Dark matter implications from the XENONnT and LZ data

TL;DR

This study explores dark matter explanations for high-energy recoil events in XENONnT and LZ data, using a unified framework to fit multiple datasets and considering velocity-dependent and inelastic interactions, with implications for future high-energy analyses.

Contribution

First combined profile-likelihood analysis of XENONnT and LZ data addressing high-energy recoil events with novel dark matter interaction models.

Findings

Velocity-dependent and inelastic dark matter interactions can explain high-energy recoil spectrum.

Significance of dark matter interpretation varies from below 1σ to 4σ depending on background assumptions.

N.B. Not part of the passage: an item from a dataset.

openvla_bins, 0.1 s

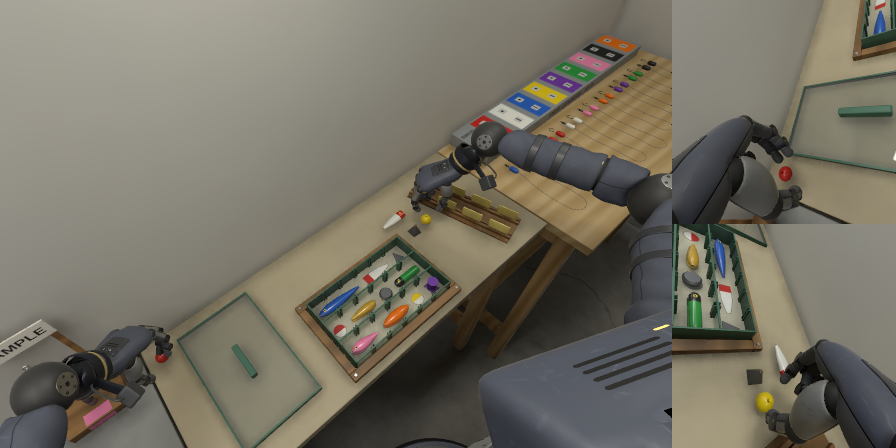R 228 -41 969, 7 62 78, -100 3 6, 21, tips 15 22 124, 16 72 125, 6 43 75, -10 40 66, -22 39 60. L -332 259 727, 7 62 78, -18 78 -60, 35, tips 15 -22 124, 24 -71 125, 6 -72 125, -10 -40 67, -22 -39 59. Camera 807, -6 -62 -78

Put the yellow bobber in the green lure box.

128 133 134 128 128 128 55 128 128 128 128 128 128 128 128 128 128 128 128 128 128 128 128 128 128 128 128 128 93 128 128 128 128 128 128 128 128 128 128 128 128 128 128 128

Future high-energy data will be crucial for testing the dark matter hypothesis.

Abstract

We investigate a possible dark matter origin of the high-energy nuclear-recoil-like events in XENONnT and LZ data, which cannot be explained by standard elastic spin-independent WIMP scattering. Using our unified DIAMX framework, built on openly available data and likelihood models, we perform the first combined profile-likelihood fits to multiple WIMP-search datasets with a total exposure of 7.3 tonne$\times$year. We investigate that two broad classes of dark matter nucleon interactions, with velocity-dependent cross-section or inelastic (endo- and exothermic) scattering, can reproduce the observed high-energy recoil spectrum, reaching local significances up to $4\sigma$. We further quantify the impact of $^{124}$Xe double electron capture (DEC) backgrounds, finding that variations in the poorly known DEC charge yields can shift the inferred significances from below $1\sigma$ to $4\sigma$. We point out that extending the same analysis to XENONnT and LZ data with recoil energies up to 300 keV, once available, will provide a powerful test of the dark matter interpretation, since the $^{124}$Xe DEC background is expected to be negligible in this high-energy range.